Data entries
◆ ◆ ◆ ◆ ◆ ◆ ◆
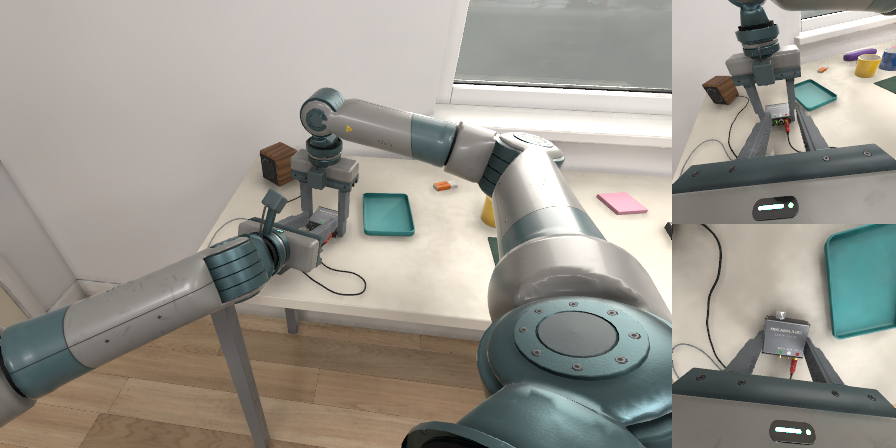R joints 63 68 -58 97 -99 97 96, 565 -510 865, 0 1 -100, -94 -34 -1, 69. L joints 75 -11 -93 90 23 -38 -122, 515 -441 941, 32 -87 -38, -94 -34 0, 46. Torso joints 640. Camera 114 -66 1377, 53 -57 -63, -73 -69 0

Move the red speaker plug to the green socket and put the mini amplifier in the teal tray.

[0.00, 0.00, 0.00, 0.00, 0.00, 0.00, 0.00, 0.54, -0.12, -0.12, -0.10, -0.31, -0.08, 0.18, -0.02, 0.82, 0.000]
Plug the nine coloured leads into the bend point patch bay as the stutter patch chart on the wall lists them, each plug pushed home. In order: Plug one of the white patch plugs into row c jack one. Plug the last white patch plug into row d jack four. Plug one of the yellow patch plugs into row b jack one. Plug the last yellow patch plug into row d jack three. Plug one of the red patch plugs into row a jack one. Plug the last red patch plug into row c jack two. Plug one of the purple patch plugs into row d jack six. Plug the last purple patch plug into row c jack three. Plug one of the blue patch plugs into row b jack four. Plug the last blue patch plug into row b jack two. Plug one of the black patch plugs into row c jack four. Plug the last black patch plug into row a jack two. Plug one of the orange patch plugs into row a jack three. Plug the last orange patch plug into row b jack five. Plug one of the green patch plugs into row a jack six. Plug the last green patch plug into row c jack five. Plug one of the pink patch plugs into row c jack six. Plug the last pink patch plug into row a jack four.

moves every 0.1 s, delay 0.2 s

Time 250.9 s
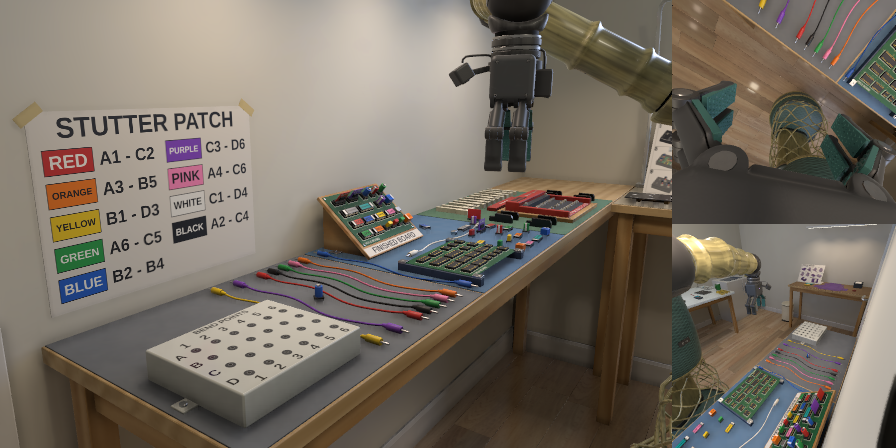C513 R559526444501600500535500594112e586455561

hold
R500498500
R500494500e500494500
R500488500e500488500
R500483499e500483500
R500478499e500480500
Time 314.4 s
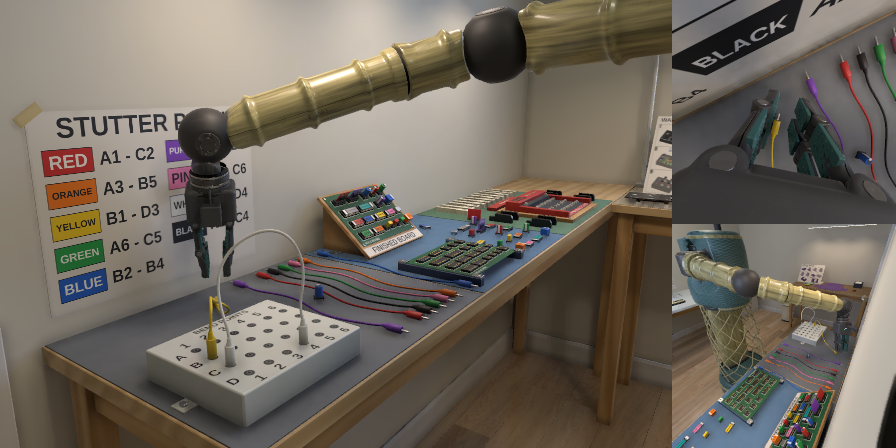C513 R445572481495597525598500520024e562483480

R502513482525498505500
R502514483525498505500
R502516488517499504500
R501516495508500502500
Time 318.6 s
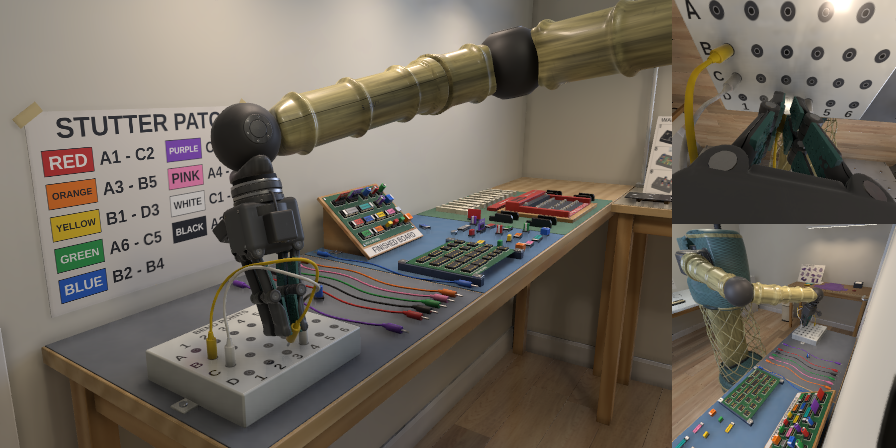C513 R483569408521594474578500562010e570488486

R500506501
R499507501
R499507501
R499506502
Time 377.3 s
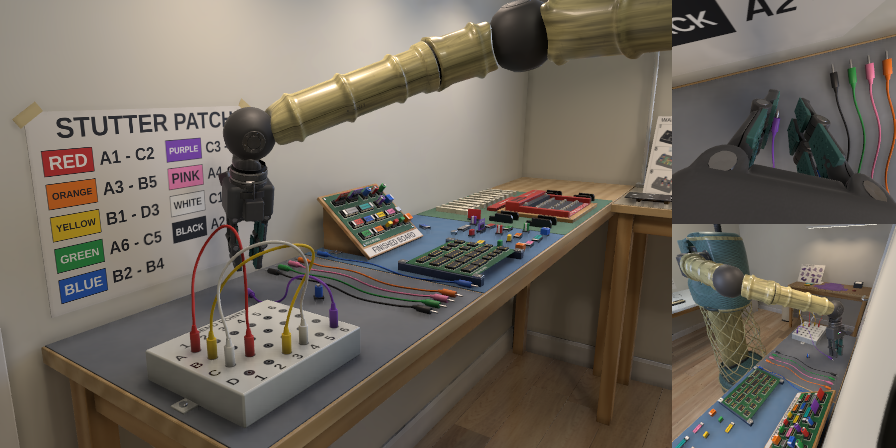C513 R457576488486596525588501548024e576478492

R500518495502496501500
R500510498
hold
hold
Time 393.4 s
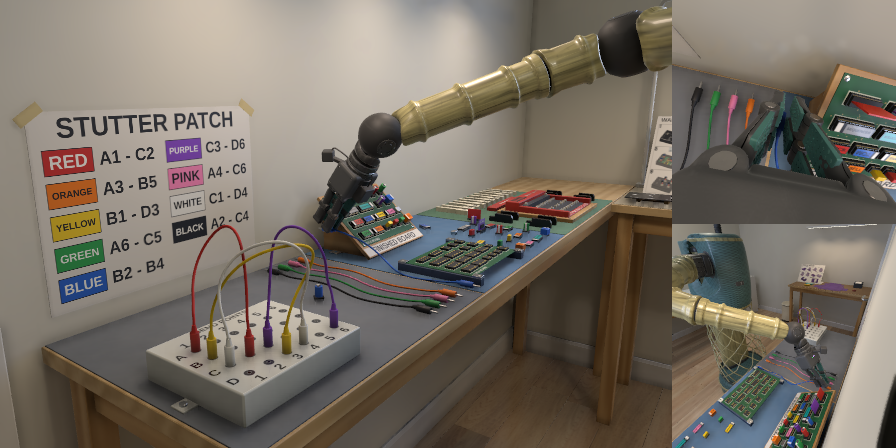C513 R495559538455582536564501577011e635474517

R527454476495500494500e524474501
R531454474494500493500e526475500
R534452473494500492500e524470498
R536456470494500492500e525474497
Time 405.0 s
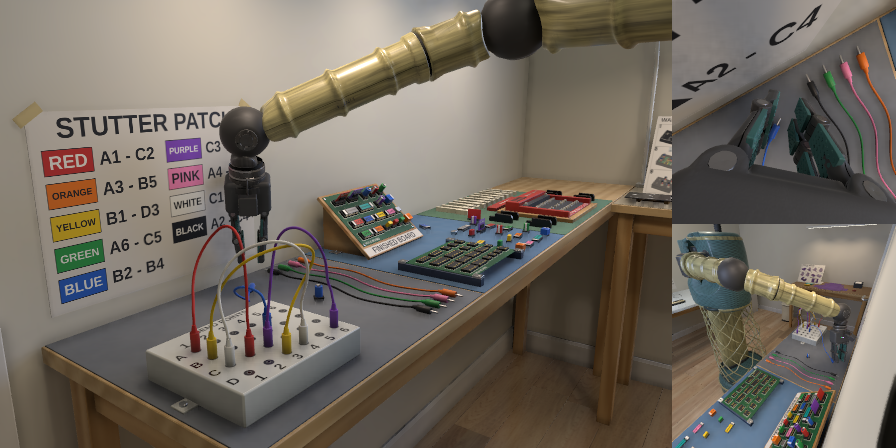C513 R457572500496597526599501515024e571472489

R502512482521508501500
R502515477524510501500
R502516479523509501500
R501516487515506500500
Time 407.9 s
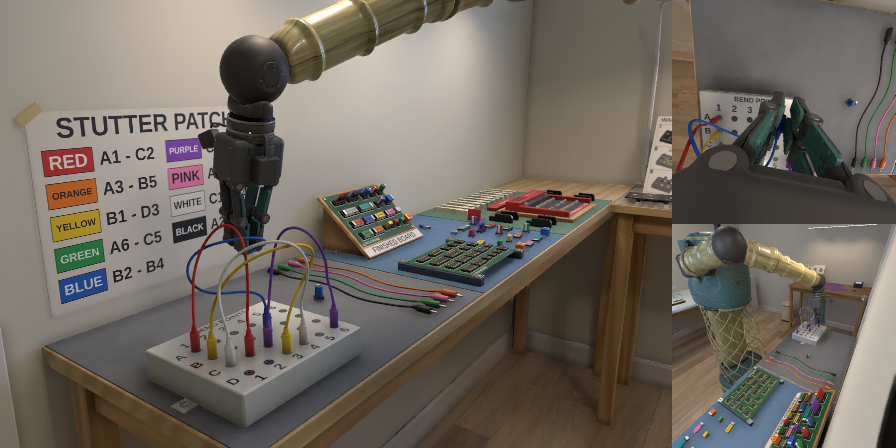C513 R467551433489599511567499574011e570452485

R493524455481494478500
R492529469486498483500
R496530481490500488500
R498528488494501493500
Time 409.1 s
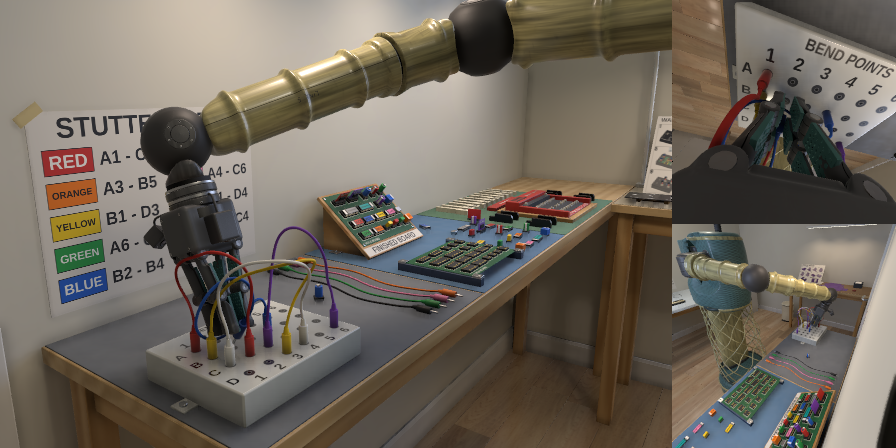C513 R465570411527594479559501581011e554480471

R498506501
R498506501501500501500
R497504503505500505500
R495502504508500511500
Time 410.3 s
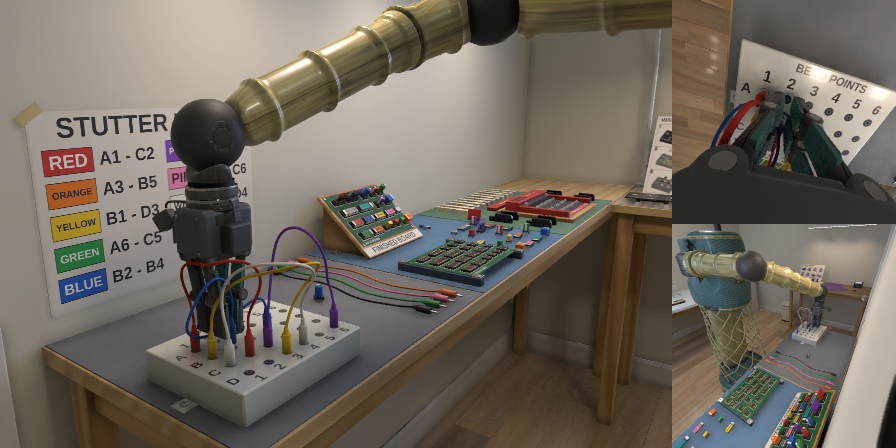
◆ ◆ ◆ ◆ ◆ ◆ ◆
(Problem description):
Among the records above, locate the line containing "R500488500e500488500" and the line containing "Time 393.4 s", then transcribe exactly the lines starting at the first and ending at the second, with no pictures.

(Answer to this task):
R500488500e500488500
R500483499e500483500
R500478499e500480500
Time 314.4 s
C513 R445572481495597525598500520024e562483480

R502513482525498505500
R502514483525498505500
R502516488517499504500
R501516495508500502500
Time 318.6 s
C513 R483569408521594474578500562010e570488486

R500506501
R499507501
R499507501
R499506502
Time 377.3 s
C513 R457576488486596525588501548024e576478492

R500518495502496501500
R500510498
hold
hold
Time 393.4 s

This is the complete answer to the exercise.